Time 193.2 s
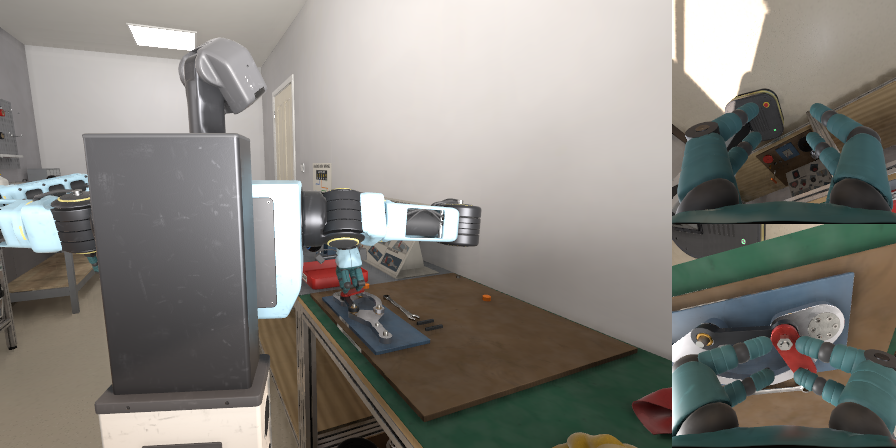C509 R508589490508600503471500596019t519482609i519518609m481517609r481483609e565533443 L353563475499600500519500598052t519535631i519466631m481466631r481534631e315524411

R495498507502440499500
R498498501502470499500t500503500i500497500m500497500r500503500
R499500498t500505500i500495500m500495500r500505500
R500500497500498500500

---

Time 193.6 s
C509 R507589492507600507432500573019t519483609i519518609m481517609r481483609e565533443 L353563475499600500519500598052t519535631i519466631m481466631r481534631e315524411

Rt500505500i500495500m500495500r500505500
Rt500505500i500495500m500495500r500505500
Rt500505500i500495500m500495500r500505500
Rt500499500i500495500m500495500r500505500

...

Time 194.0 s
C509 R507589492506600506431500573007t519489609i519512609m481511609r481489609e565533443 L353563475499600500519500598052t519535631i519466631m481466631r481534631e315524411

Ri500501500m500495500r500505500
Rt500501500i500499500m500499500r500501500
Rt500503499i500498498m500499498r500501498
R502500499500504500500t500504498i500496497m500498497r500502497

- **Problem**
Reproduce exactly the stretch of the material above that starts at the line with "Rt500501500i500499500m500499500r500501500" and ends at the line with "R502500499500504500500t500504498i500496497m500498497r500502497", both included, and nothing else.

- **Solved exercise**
Rt500501500i500499500m500499500r500501500
Rt500503499i500498498m500499498r500501498
R502500499500504500500t500504498i500496497m500498497r500502497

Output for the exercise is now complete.